The days of getting news only in the newspaper are long gone.
In addition to delivering news via our website, timesfreepress.com, and our mobile app, the newspaper is sending out news via text messages.
Want to know what’s holding up traffic on Interstate 24 before you head home for the day? If your kid’s school has closed because it might snow? If Tennessee beat LSU?
These are the types of items we’ll send directly to your mobile phone.
If you sign up, we’ll send messages of up to 135 characters to your mobile phone with daily updates on weather, severe storms, school closings, bad traffic. You can also get breaking news and scores for favorite college and professional teams.
The updates come from 423706 — two area codes in the region the Times Free Press covers — and you can sign up for text updates at the Time Free Press website. You can select all topics or just one.
Texting is ubiquitous these days.
On Wednesday, a newsroom coworker texted me while sitting at his desk, which is about 30 feet from where I sit. Not long ago, someone texted me from across the room at a meeting.
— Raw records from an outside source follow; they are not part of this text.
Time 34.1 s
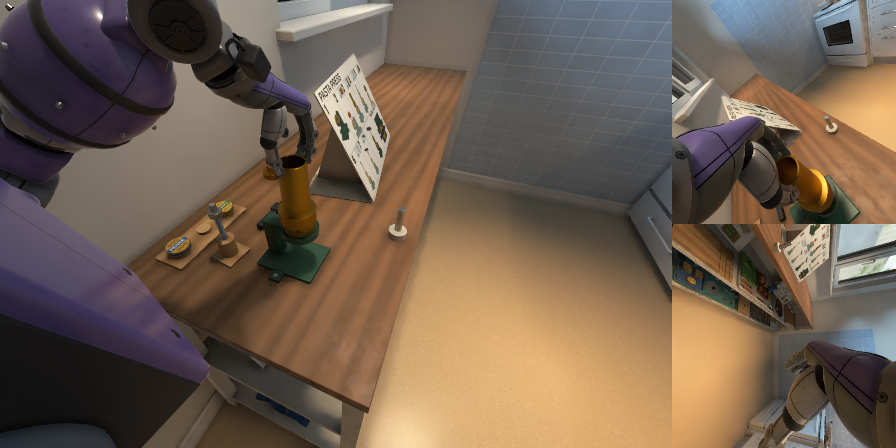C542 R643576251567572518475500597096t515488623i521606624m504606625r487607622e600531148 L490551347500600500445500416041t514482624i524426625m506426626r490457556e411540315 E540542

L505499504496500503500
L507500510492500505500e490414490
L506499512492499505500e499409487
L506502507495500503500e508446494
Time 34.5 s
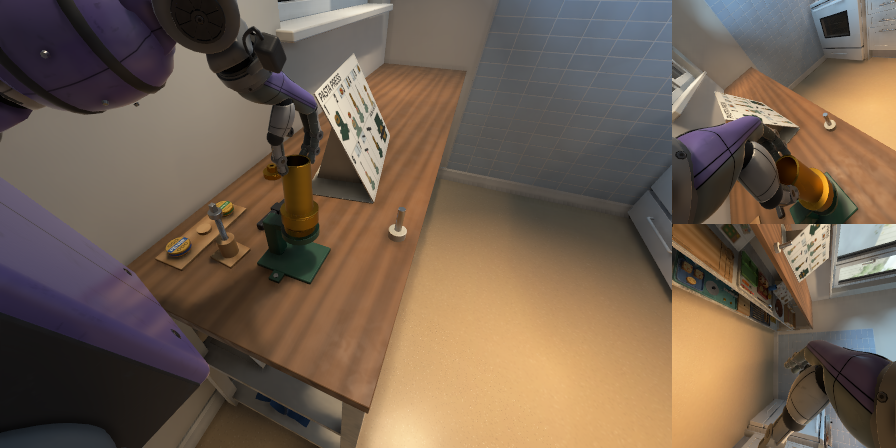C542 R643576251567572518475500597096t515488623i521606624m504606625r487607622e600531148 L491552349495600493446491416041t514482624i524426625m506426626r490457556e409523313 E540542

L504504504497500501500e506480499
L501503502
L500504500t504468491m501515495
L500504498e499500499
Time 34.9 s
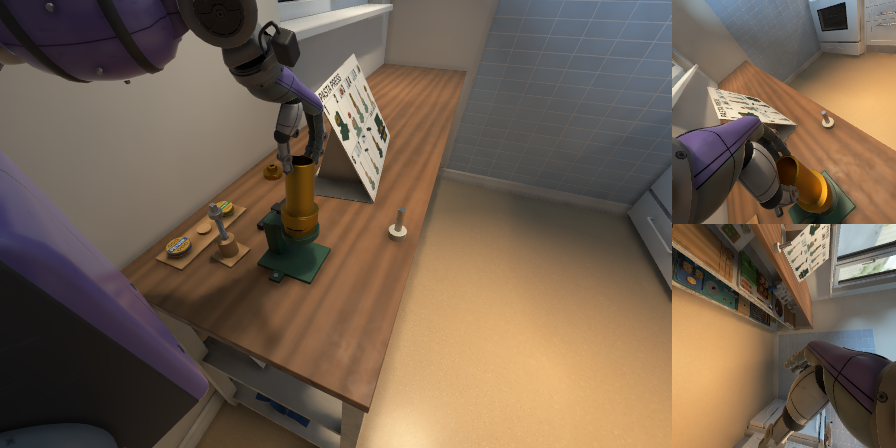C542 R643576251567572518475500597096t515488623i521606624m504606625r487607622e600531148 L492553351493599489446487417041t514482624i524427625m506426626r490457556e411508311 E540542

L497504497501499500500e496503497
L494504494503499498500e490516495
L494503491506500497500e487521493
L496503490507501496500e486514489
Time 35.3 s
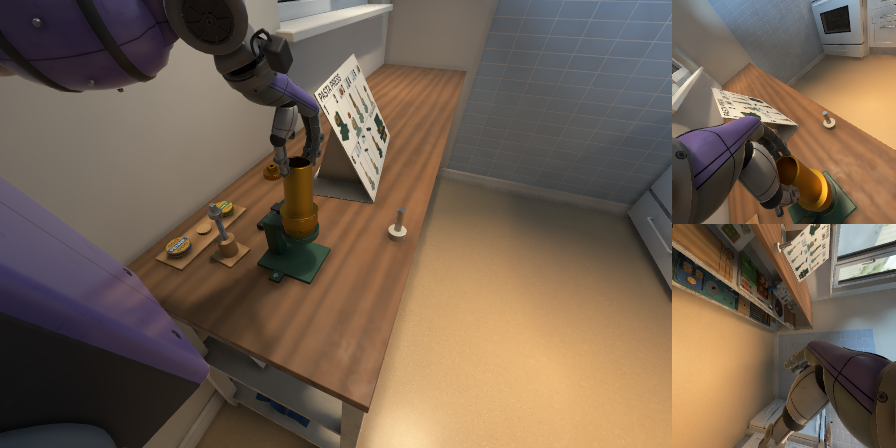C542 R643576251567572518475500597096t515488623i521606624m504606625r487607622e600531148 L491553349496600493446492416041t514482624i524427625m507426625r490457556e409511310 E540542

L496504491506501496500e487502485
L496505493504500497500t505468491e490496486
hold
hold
When my text messaging service was dead for half a day, I felt horribly out of touch. While my reaction may have been somewhat overdramatic, it did make me think about how we’ve come to rely on the instant and informal method of communication.
A text message allows you to find out what happened fast and get back to whatever you’re doing. Our job at the newspaper is to disseminate information — whether it’s to your computer, your phone or your driveway.
A Verizon study a few years ago found that Tennessee is the
“textiest” state in the Southeast because its residents sent and received the most text messages per month, based on that company’s data.
The “Big City Wireless Use Study” placed Chattanooga as the third most texting Tennessee city, behind Nashville and Knoxville, with 408 million text messages from 2006 to 2008. In that time period, text messaging in Tennessee grew by 520 percent, the study found.
No doubt the number of Tennessee and Georgia texters has jumped even higher since then.